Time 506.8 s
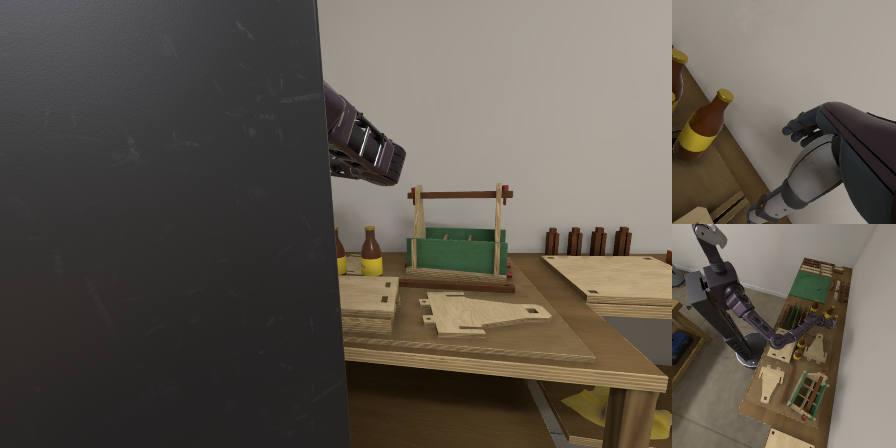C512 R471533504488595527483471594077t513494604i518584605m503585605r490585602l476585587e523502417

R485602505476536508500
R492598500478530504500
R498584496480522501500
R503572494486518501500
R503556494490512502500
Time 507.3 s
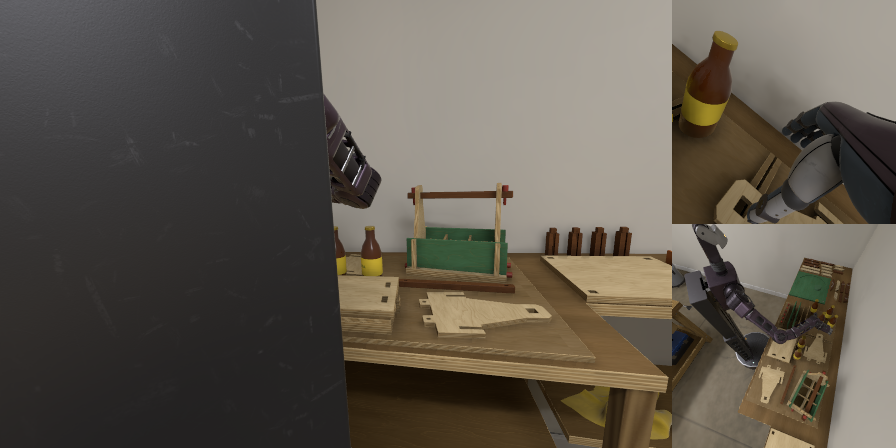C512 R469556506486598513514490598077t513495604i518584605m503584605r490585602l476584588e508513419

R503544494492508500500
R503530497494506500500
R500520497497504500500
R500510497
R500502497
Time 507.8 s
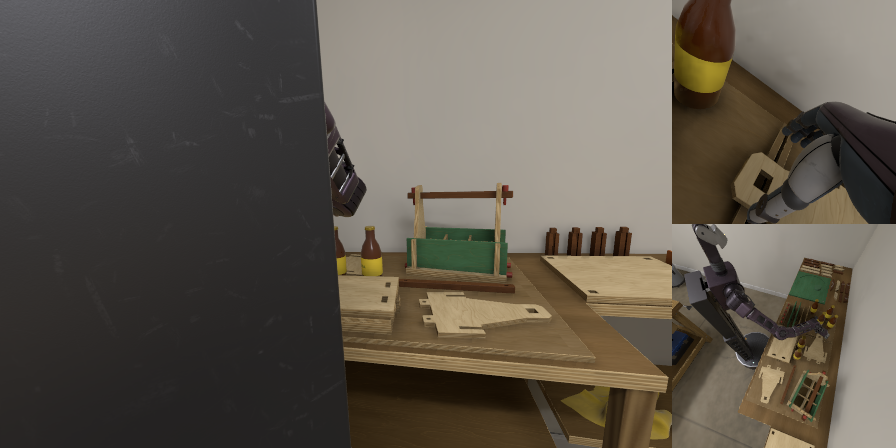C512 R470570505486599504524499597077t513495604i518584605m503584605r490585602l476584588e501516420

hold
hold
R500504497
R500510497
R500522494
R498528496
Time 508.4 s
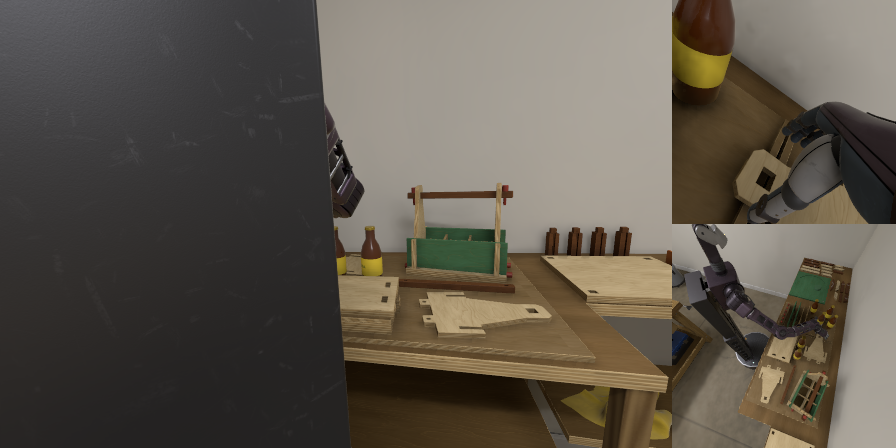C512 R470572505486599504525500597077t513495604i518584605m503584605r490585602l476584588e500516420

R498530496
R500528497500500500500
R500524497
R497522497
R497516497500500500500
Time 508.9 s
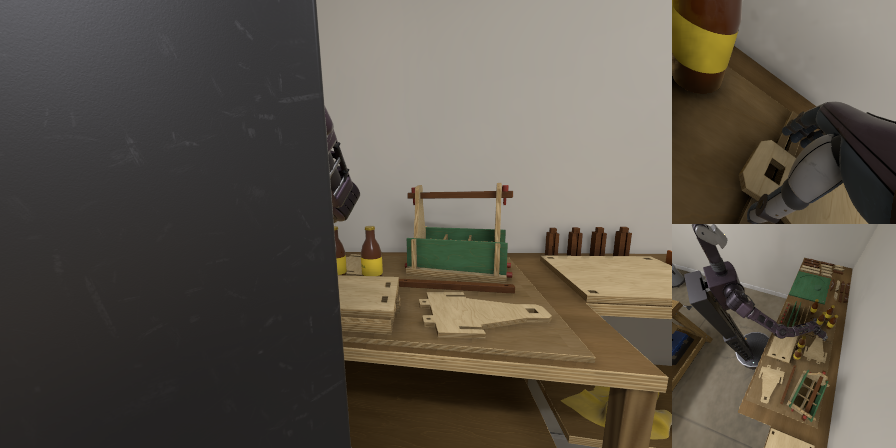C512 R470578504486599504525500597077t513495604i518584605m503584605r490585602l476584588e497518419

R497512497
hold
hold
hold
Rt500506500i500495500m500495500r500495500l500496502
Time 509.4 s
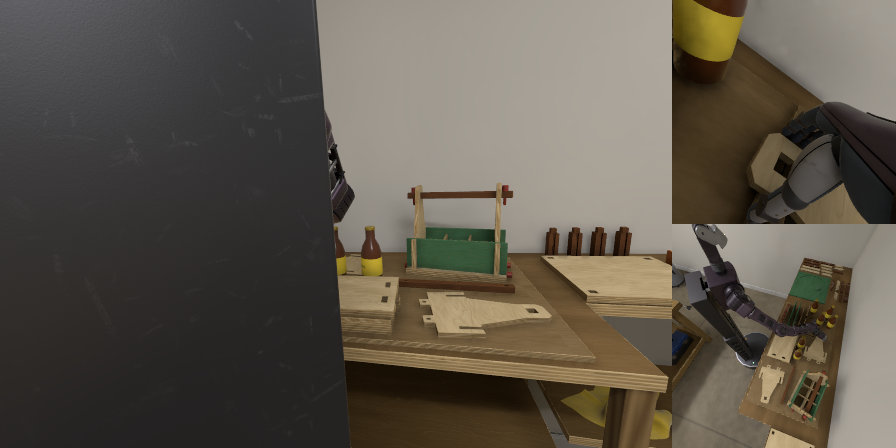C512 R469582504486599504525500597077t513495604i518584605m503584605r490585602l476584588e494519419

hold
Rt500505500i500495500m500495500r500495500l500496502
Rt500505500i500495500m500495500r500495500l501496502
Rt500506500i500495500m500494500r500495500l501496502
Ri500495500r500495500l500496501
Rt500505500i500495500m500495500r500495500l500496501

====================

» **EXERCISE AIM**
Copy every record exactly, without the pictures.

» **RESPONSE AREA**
Time 506.8 s
C512 R471533504488595527483471594077t513494604i518584605m503585605r490585602l476585587e523502417

R485602505476536508500
R492598500478530504500
R498584496480522501500
R503572494486518501500
R503556494490512502500
Time 507.3 s
C512 R469556506486598513514490598077t513495604i518584605m503584605r490585602l476584588e508513419

R503544494492508500500
R503530497494506500500
R500520497497504500500
R500510497
R500502497
Time 507.8 s
C512 R470570505486599504524499597077t513495604i518584605m503584605r490585602l476584588e501516420

hold
hold
R500504497
R500510497
R500522494
R498528496
Time 508.4 s
C512 R470572505486599504525500597077t513495604i518584605m503584605r490585602l476584588e500516420

R498530496
R500528497500500500500
R500524497
R497522497
R497516497500500500500
Time 508.9 s
C512 R470578504486599504525500597077t513495604i518584605m503584605r490585602l476584588e497518419

R497512497
hold
hold
hold
Rt500506500i500495500m500495500r500495500l500496502
Time 509.4 s
C512 R469582504486599504525500597077t513495604i518584605m503584605r490585602l476584588e494519419

hold
Rt500505500i500495500m500495500r500495500l500496502
Rt500505500i500495500m500495500r500495500l501496502
Rt500506500i500495500m500494500r500495500l501496502
Ri500495500r500495500l500496501
Rt500505500i500495500m500495500r500495500l500496501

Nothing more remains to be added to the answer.